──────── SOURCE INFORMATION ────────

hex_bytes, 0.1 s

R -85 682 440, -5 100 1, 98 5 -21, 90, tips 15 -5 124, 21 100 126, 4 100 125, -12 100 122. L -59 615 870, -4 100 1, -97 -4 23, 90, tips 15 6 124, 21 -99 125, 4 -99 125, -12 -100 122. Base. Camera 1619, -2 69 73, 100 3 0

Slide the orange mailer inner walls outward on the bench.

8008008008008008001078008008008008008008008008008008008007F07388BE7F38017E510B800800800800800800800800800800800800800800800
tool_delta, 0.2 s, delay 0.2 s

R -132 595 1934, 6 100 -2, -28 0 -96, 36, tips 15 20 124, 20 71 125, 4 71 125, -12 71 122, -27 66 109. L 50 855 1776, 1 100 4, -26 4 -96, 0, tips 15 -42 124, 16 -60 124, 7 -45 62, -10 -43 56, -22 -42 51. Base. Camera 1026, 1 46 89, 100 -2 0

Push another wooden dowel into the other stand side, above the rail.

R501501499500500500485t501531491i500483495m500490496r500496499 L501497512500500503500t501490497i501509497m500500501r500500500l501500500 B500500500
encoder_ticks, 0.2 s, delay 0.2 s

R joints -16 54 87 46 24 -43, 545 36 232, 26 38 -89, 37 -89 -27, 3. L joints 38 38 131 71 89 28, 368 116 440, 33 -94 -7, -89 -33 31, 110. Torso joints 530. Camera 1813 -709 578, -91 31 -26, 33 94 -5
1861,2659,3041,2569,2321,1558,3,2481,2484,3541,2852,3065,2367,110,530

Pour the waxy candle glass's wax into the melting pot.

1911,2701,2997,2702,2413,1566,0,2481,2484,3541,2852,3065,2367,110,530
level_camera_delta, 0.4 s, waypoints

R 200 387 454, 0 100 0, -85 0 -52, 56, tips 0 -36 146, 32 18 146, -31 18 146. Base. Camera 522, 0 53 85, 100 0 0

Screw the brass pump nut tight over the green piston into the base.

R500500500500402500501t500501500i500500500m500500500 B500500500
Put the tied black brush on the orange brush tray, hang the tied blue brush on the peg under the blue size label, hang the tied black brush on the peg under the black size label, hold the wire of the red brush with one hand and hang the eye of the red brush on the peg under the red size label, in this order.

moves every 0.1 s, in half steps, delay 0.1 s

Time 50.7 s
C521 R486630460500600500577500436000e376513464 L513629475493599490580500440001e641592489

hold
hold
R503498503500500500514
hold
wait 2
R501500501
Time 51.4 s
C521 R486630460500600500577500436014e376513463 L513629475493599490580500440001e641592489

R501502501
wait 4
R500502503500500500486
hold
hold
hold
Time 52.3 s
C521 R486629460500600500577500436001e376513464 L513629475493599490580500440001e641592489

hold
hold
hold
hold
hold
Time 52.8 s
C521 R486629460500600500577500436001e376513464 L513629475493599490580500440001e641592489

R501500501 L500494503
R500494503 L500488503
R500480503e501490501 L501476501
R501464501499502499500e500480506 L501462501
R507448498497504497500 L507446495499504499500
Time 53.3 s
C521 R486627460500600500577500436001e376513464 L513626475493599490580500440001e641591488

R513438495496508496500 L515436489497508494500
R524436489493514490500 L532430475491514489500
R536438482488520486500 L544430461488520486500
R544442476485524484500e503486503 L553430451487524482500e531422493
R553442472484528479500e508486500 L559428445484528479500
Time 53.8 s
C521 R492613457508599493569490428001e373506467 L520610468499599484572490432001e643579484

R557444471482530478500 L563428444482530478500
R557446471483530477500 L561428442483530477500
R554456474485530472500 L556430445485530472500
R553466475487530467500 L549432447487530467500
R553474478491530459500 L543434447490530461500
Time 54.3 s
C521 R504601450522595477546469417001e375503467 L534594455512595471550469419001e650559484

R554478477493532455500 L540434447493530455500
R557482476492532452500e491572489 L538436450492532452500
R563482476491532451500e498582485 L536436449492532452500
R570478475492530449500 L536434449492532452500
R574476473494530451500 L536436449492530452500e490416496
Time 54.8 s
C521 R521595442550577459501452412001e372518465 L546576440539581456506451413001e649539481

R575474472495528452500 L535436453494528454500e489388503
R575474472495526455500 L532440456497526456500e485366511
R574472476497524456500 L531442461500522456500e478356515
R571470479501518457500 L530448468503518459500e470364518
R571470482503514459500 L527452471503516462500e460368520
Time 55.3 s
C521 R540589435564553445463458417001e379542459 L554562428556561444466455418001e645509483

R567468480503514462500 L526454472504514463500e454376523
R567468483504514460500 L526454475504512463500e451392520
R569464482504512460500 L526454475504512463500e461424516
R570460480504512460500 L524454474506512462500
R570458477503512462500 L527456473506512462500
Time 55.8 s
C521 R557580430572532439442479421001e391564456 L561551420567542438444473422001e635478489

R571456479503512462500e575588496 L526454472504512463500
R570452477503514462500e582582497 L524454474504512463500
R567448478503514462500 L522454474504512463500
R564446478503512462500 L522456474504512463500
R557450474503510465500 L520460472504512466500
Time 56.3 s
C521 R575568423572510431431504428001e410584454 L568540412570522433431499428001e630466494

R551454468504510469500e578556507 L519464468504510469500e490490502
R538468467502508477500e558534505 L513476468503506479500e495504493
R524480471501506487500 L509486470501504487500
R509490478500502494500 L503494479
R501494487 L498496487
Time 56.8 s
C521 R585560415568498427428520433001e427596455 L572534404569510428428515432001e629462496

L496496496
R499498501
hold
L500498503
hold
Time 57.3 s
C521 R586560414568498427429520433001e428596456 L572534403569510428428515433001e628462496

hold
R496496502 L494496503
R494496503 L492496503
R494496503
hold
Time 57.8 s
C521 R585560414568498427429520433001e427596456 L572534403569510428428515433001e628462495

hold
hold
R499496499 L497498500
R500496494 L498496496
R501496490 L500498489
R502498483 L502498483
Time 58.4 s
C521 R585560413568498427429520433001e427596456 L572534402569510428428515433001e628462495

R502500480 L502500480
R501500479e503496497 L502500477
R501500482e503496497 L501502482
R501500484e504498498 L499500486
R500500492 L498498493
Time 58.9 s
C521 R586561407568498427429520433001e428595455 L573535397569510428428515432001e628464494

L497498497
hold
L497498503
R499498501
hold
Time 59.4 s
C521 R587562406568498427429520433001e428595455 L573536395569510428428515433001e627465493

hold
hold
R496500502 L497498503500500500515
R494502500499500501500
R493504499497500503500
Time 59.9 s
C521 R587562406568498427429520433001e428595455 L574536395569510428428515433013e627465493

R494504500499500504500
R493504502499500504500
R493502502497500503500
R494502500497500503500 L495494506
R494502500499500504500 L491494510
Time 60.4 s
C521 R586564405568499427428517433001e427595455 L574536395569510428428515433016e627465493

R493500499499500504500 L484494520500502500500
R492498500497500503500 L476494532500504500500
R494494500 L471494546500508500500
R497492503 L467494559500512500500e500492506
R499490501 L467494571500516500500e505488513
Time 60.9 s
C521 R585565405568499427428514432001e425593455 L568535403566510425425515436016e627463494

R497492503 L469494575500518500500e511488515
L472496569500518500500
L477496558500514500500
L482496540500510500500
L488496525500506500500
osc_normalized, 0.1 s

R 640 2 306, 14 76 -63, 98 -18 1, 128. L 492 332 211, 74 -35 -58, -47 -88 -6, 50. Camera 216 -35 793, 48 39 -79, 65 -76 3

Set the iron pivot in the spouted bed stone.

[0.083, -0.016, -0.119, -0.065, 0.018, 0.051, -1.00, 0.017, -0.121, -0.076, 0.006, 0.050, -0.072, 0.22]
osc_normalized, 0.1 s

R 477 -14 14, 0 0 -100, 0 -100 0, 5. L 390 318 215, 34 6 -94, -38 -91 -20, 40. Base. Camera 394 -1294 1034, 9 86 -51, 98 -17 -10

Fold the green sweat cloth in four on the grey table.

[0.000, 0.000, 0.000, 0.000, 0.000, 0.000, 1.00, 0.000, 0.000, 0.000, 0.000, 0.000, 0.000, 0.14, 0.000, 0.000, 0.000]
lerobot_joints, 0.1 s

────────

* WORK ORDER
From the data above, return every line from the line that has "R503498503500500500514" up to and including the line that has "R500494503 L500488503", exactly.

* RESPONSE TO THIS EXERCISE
R503498503500500500514
hold
wait 2
R501500501
Time 51.4 s
C521 R486630460500600500577500436014e376513463 L513629475493599490580500440001e641592489

R501502501
wait 4
R500502503500500500486
hold
hold
hold
Time 52.3 s
C521 R486629460500600500577500436001e376513464 L513629475493599490580500440001e641592489

hold
hold
hold
hold
hold
Time 52.8 s
C521 R486629460500600500577500436001e376513464 L513629475493599490580500440001e641592489

R501500501 L500494503
R500494503 L500488503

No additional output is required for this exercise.